Both Bartók and I were in Budapest, and we participated in the rehearsals. There was a hostile atmosphere in the Opera, however, and the staging did not represent the true spirit of the work. Bartók, who strove for perfection in everything, especially in music, in his growing dissatisfaction finally banned the performance, which was full of mistakes—with my consent. The Opera, instead of correcting the mistakes, took us at our word right away and removed Mandarin from the program once and for all.

THE MUSIC In 1919, before the ballet had ever been produced, Bartók arranged segments of his half-hour score into a concert suite. Since the suite itself runs about twenty-two minutes, it is clear that the lion's share of the ballet score made it into the symphonic version. In creating the suite, Bartók cut two sections from the middle of the ballet, created a fourteen-measure concert ending for the Mandarin's dance in which he pursues the girl, and eliminated the ballet's final music (which required a wordless chorus).

Bartók's Miraculous Mandarin Suite opens with his depiction of the city: "an awful clamor, clatter, stampeding and blowing of horns," he wrote; "I lead the highly respectable listener from the crowded streets of a metropolis to [a ruffian’s] den." Here, the music weighs us down to the depths of hell—vicious music meant to penetrate to the depth of the soul, music that suffocates and overwhelms. It is this harsh, pounding music of the opening that is woven throughout the work, signaling violence. As music subsides, one envisions the curtain rising on the three thugs, who search their empty pockets for money and send the unwilling girl to the window to snare her catch for them to rob. Each of her three enticements begins with rhapsodic figures in the clarinet, "songs of allurement," according to music critic Emil Haraszti, "that set one's nerves on edge with their erotic lyricism and unbelievably provocative tension."

She attracts first an elderly gentleman, whose comical courting is represented by trombone glissandos; but he has no money, so the thugs throw him out. Back at the window (another florid clarinet passage), the girl ensnares a bashful boy, with whom she briefly dances; but he, too, lacks money and is also hustled out.

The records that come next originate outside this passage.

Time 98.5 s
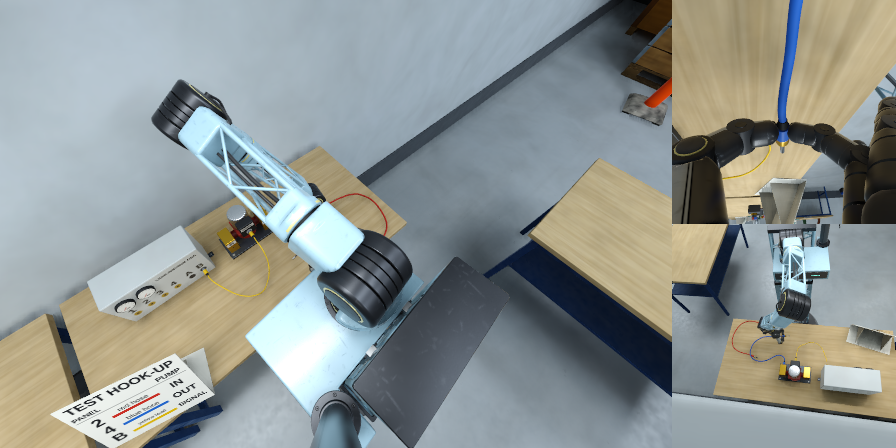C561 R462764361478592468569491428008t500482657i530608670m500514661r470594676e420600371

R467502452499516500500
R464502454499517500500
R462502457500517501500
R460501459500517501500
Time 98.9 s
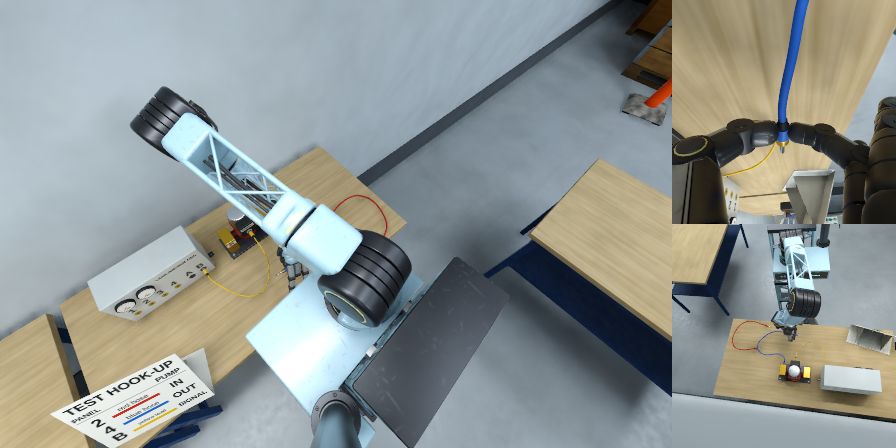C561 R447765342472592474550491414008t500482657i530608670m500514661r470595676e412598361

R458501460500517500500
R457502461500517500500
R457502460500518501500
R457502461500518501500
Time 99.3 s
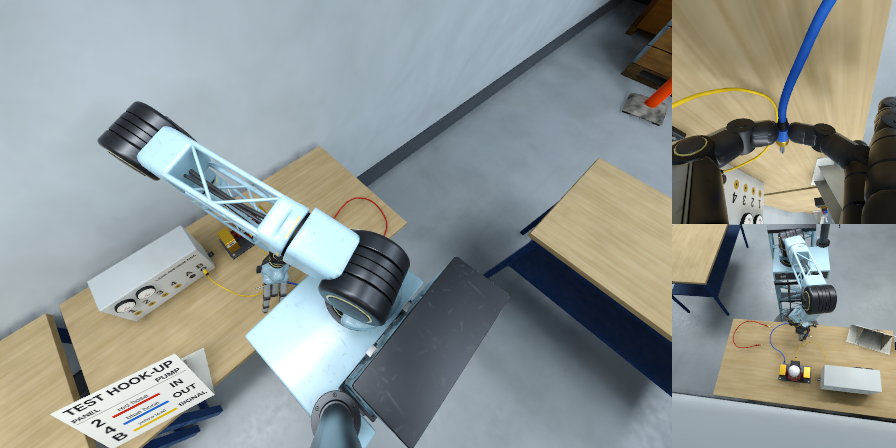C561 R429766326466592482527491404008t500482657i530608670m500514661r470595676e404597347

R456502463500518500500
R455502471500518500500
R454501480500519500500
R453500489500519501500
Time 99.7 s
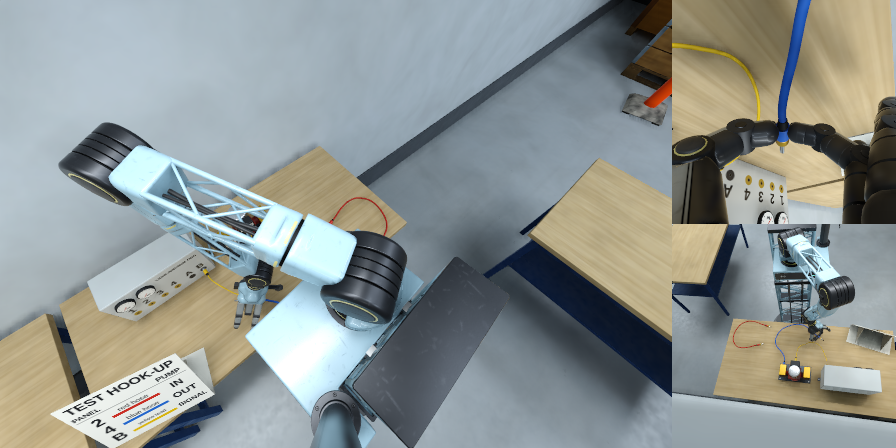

The clarinet grows wilder as the girl returns for a third time to the window. This time she attracts an exotic Mandarin, whose approach is portrayed by a quasi-Oriental theme in the trombones. The girl dances a waltz that grows increasingly serpentine and seductive; as the Mandarin becomes aroused, he chases her (a frenetic fugal section composed over an insistent ostinato figure played by low-pitched instruments, with pounding timpani). He catches her, and they struggle (fierce, dissonant major-minor chords).

The opening music returns as the three thugs attack the Mandarin, pounding him, stealing his money and jewels, and trying to smother him under some bedclothes. But his head pops out from beneath the blankets, and the cellos' uneasy quarter-tones depict his woozy, lustful staring at the girl. The thugs then run him through with a rusty old sword; falling oboe and clarinet scales imply that this is his end, but a rising scale suggests otherwise. The thugs now hang him from a chandelier, but he refuses to die. Cut down, he resumes his chase of the girl (with the perverse waltz tune). She no longer resists. An outburst of the horns and trombones marks a climactic moment, and only then does the Miraculous Mandarin yield to his inevitable death, marked by a growling glissando from the double basses.—James M. Keller

If the Expressionist plot of The Miraculous Mandarin seems a bit like an obsessive nightmare, there's good reason. The Cologne premiere of the ballet provoked an audience uproar. Church officials were so offended by its content that the production was suspended after a single performance.